INDONESIA'S HOLY WAR

Talking to Jihadis

By Michael Scott Moore 


As the United States tries to spread democracy throughout the Muslim world, a 
rare meeting with Islamic radicals in Indonesia shows the downside of the 
country's post-Suharto representative politics: It has allowed fundmentalists 
to openly thrive in a country where they were once suppressed. Are there 
lessons to be learned here for Iraq?


     
      AP
      An Indonesian soldier guards a Christian prayer service beside a church 
destroyed in religious fighting several years ago in Poso, Central Sulawesi 
province, Indonesia. 
As people shopped for groceries at an open-air market on New Year's Eve in the 
Indonesian coastal town of Palu, a homemade bomb loaded with nails killed at 
least eight people and ripped apart a kiosk selling pork. Christians on the 
island of Sulawesi eat pork on New Year's, but devout Muslims, of course, 
don't. Indonesian police believe the bombing is the latest tragic installment 
in a long-simmering religious struggle, like the decapitation of three 
Christian girls on another part of the island last October. Militants with 
machetes attacked the girls in a cocoa plantation while they walked to a 
Christian school, and -- just to make sure they made their point nice and clear 
-- they left one of the heads lying outside a church.

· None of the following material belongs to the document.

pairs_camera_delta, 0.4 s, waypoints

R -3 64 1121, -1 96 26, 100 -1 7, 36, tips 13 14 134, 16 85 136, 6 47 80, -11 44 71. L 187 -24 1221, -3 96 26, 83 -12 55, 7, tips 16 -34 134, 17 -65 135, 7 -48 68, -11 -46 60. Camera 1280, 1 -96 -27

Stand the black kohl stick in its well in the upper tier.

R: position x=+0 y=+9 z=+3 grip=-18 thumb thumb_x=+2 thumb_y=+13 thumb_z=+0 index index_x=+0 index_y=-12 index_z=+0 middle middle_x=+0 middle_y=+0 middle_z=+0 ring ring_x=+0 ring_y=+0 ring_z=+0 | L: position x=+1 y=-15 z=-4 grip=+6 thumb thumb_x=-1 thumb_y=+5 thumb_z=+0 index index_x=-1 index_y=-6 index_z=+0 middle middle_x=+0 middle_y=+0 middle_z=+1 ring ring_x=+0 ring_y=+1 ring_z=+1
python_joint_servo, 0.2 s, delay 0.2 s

The message was war: Sulawesi is half-Christian, but jihadis there think the 
island should be sanitized for Islam. The idea is to win a limited war for 
shariah law in an area where radicals think they can set up an Islamic 
government. Scattered "secure areas" for shariah have existed in other 
countries, like the Philippines. The Moro Islamic Liberation Front built base 
camps there in the early '90s, for example, and within a few years a network of 
Muslim villages on Mindanao Island answered to "the Bangsamoro Islamic 
government" instead of Manila.

This war has been mentioned by US President George W. Bush. Lately he's been on 
the lecture circuit to refresh everyone's memory about the war on terrorism. 
"The terrorists' stated objective," he has said recently in a handful of 
cities, "is to drive US and coalition forces out of Iraq and gain control of 
that country and then use Iraq as a base from which to launch attacks against 
America, overthrow moderate governments in the Middle East, and establish a 
totalitarian Islamic empire that reaches from Spain to Indonesia."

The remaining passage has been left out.